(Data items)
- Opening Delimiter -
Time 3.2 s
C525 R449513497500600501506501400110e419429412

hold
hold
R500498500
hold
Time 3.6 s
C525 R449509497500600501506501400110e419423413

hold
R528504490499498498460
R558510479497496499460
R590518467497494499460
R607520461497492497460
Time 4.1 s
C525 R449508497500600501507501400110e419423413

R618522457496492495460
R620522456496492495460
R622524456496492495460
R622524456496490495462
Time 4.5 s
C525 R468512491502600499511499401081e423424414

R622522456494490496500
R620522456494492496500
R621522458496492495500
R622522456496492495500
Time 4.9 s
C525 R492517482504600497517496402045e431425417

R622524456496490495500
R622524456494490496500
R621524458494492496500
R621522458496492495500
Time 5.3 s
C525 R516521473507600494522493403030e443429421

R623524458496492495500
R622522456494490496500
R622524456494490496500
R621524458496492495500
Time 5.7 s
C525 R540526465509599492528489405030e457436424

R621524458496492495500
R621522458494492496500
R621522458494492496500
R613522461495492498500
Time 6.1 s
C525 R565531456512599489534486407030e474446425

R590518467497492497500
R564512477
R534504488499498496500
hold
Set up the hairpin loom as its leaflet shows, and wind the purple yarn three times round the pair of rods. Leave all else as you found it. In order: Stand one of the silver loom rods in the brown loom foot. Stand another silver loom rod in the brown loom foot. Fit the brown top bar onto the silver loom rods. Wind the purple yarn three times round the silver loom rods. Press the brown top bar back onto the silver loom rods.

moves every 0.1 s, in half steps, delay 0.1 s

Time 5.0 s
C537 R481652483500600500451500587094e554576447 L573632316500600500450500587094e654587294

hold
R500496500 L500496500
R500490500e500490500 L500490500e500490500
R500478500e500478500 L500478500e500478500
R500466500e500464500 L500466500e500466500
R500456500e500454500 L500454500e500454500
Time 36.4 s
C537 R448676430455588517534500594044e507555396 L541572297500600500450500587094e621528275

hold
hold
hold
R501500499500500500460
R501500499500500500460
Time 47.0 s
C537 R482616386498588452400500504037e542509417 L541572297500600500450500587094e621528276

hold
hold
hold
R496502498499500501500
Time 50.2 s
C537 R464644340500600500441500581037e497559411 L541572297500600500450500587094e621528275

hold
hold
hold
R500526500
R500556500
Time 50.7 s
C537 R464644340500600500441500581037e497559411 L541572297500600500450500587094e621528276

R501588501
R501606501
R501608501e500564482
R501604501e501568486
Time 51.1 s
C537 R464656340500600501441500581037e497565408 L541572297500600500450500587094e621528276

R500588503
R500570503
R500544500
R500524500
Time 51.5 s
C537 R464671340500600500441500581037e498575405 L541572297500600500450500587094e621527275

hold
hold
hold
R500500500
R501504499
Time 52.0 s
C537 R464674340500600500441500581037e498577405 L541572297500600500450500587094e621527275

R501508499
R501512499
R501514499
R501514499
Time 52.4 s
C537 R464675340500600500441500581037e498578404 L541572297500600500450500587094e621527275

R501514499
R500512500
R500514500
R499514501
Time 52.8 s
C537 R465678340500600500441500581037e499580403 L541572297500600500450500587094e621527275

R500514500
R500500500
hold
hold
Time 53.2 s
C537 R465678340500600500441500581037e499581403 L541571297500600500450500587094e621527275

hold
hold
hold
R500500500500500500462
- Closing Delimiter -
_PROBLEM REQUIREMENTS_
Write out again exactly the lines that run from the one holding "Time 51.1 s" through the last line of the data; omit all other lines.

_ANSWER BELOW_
Time 51.1 s
C537 R464656340500600501441500581037e497565408 L541572297500600500450500587094e621528276

R500588503
R500570503
R500544500
R500524500
Time 51.5 s
C537 R464671340500600500441500581037e498575405 L541572297500600500450500587094e621527275

hold
hold
hold
R500500500
R501504499
Time 52.0 s
C537 R464674340500600500441500581037e498577405 L541572297500600500450500587094e621527275

R501508499
R501512499
R501514499
R501514499
Time 52.4 s
C537 R464675340500600500441500581037e498578404 L541572297500600500450500587094e621527275

R501514499
R500512500
R500514500
R499514501
Time 52.8 s
C537 R465678340500600500441500581037e499580403 L541572297500600500450500587094e621527275

R500514500
R500500500
hold
hold
Time 53.2 s
C537 R465678340500600500441500581037e499581403 L541571297500600500450500587094e621527275

hold
hold
hold
R500500500500500500462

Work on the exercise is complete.